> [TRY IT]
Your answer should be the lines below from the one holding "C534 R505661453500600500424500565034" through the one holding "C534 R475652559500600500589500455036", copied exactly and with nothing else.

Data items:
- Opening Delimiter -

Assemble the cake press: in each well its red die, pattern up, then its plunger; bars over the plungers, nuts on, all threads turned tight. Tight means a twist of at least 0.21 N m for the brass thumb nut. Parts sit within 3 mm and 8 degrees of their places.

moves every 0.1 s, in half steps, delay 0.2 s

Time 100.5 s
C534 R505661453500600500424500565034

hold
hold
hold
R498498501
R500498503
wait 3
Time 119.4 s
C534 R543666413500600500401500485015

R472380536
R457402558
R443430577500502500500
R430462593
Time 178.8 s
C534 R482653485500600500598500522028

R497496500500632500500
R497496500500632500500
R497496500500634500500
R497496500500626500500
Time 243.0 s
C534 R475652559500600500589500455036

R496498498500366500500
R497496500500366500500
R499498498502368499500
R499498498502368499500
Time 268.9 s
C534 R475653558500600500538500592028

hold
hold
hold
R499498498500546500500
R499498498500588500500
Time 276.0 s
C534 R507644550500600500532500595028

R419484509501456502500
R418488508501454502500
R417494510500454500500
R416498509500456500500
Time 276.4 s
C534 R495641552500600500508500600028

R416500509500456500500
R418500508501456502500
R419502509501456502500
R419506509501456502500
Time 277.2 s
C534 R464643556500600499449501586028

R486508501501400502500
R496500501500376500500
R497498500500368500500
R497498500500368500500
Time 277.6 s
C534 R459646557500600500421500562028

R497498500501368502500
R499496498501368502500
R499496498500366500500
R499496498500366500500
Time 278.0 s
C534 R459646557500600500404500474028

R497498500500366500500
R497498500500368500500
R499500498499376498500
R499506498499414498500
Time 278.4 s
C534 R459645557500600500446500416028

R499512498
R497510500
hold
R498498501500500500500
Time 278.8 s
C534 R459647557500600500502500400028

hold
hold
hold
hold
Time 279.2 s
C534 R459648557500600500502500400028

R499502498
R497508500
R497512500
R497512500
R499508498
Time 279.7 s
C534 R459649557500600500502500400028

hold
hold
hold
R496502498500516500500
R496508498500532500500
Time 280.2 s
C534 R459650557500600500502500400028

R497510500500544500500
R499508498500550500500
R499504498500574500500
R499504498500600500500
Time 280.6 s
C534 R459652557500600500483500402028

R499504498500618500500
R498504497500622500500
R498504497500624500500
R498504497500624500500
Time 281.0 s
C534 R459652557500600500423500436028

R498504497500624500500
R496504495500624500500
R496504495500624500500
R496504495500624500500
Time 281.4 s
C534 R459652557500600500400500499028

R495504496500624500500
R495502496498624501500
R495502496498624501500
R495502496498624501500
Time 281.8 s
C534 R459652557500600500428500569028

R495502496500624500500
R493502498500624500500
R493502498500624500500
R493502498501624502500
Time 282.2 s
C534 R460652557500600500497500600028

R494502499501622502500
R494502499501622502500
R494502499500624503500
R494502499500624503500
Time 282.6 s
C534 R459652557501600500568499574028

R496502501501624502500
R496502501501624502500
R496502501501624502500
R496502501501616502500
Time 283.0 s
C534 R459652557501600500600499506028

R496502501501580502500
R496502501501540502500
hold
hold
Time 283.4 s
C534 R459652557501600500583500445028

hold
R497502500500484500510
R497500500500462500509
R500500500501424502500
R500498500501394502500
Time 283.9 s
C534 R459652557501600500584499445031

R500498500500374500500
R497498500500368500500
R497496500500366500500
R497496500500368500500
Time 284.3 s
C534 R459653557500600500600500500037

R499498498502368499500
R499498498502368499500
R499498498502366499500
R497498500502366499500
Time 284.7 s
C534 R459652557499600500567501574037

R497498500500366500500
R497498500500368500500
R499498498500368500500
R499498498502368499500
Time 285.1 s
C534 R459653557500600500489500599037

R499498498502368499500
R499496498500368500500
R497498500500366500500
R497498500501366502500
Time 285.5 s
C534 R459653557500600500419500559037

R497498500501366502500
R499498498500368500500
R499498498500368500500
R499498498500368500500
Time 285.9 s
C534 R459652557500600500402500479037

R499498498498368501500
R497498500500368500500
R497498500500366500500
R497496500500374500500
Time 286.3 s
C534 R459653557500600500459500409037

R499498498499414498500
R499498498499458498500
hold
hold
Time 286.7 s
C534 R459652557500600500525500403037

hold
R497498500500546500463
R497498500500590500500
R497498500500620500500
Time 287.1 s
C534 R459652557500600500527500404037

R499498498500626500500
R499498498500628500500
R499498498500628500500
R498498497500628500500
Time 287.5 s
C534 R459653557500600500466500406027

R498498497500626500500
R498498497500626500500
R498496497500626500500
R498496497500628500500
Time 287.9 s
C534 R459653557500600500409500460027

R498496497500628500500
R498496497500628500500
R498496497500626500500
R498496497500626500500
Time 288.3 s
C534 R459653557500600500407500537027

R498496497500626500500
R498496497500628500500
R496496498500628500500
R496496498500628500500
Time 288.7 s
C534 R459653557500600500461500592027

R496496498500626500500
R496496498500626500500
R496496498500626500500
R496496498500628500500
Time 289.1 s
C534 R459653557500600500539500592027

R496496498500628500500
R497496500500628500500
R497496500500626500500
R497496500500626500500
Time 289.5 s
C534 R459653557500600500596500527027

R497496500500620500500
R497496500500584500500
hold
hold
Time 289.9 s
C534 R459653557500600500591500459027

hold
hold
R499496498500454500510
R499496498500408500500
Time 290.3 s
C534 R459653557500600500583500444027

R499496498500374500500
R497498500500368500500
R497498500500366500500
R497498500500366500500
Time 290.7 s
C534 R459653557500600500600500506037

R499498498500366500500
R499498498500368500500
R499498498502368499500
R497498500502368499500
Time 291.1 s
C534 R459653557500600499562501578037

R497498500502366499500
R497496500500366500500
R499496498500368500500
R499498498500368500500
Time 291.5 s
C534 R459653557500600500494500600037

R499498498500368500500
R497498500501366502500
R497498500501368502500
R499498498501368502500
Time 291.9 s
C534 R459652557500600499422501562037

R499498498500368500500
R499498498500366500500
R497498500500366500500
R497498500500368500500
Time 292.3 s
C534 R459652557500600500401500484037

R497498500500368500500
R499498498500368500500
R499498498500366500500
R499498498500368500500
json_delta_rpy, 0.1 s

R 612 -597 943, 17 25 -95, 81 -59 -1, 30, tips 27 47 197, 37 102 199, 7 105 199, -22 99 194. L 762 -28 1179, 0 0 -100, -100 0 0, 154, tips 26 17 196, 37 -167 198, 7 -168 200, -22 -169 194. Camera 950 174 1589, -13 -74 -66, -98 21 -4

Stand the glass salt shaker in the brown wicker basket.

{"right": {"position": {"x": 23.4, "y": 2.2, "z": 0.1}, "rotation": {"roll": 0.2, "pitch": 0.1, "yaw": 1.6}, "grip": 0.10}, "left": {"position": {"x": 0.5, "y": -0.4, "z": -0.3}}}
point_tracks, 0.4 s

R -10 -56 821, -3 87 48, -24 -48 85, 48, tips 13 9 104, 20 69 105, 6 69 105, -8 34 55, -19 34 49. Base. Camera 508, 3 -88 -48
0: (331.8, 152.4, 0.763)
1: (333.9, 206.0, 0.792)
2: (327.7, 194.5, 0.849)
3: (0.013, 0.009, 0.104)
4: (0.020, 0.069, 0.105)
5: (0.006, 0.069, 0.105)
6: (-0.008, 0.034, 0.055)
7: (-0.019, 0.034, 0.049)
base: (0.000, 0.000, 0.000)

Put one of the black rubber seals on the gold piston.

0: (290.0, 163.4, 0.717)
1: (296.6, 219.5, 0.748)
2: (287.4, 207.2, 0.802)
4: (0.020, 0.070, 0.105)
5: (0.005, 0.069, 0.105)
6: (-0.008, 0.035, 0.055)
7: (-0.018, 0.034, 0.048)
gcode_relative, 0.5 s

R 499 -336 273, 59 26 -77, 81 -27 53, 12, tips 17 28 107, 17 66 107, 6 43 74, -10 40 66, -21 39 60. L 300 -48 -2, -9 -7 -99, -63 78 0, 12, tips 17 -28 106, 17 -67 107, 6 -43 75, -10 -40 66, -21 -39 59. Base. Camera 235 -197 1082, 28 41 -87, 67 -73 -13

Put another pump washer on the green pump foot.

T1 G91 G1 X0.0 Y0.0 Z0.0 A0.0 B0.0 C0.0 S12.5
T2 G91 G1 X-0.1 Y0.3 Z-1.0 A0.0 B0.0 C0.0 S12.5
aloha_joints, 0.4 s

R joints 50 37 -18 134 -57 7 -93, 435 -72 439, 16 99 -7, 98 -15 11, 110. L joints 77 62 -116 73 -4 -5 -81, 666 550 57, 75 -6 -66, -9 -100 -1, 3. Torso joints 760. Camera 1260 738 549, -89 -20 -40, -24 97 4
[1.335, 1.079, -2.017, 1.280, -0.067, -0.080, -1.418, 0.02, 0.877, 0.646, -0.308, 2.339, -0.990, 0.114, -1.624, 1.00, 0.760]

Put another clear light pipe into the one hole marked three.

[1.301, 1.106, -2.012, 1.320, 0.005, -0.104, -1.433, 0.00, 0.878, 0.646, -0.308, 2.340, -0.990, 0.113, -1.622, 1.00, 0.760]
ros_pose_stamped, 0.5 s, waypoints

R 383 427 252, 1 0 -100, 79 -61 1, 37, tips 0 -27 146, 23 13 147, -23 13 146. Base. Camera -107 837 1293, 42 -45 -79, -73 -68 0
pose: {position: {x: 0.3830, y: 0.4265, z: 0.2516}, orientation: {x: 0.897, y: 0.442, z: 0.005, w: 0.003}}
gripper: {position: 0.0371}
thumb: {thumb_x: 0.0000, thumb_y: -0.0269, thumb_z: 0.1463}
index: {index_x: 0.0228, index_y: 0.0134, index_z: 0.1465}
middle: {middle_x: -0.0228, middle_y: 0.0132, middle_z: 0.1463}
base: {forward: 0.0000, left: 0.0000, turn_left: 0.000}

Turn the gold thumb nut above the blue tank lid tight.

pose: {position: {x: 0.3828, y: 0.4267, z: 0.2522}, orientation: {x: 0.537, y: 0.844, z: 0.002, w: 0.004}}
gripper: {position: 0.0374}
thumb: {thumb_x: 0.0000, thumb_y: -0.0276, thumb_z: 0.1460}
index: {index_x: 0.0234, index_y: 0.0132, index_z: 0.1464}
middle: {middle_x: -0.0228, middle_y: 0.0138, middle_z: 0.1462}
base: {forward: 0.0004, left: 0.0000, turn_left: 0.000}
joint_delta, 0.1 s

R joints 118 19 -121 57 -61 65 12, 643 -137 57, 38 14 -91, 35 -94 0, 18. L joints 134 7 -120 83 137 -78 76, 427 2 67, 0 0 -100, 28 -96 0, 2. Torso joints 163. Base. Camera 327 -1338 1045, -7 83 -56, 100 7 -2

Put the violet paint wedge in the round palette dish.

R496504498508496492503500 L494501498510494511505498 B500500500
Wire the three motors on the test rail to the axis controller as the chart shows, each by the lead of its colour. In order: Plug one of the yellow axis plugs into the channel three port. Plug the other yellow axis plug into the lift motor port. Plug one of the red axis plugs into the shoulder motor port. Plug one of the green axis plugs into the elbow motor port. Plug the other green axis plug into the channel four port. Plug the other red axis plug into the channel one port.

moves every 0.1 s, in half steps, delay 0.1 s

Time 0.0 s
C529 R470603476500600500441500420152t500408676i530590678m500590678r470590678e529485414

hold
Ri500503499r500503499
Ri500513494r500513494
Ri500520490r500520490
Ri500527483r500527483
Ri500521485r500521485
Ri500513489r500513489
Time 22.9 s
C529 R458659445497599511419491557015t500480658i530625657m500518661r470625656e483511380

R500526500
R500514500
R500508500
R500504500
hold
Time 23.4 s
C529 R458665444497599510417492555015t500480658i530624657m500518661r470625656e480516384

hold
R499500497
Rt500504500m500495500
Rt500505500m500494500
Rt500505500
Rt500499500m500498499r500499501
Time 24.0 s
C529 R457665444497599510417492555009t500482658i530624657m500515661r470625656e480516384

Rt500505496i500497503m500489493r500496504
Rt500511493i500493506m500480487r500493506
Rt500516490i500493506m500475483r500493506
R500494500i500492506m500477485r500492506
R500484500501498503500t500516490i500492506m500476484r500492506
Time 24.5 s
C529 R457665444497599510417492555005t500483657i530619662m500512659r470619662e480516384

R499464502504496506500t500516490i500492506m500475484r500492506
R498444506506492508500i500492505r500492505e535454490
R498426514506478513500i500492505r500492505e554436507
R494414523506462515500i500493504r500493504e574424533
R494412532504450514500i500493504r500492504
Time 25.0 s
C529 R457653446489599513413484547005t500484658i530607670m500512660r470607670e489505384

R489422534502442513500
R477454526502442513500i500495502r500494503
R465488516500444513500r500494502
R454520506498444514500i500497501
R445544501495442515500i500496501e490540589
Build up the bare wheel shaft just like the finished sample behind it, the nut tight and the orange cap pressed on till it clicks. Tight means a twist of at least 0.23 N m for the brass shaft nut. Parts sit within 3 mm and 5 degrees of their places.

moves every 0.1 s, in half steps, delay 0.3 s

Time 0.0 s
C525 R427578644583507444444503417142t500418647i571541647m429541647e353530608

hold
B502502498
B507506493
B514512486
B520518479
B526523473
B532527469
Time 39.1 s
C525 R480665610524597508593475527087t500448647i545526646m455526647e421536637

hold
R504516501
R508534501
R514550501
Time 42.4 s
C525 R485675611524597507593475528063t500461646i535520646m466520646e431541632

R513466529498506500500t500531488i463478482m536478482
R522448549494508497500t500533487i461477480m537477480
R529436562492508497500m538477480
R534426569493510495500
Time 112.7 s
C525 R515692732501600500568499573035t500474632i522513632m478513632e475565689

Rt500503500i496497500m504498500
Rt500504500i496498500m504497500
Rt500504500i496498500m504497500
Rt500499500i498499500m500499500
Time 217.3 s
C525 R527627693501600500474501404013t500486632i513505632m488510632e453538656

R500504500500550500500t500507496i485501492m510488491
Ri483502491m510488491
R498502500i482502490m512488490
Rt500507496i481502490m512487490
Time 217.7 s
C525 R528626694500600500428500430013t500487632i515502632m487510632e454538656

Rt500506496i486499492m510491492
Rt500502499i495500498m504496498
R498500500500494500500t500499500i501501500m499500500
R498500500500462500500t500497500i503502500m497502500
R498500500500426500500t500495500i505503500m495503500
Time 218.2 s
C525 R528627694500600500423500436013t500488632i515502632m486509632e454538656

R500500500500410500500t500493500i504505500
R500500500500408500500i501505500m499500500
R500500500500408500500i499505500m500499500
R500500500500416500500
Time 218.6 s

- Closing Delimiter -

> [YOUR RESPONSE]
C534 R505661453500600500424500565034

hold
hold
hold
R498498501
R500498503
wait 3
Time 119.4 s
C534 R543666413500600500401500485015

R472380536
R457402558
R443430577500502500500
R430462593
Time 178.8 s
C534 R482653485500600500598500522028

R497496500500632500500
R497496500500632500500
R497496500500634500500
R497496500500626500500
Time 243.0 s
C534 R475652559500600500589500455036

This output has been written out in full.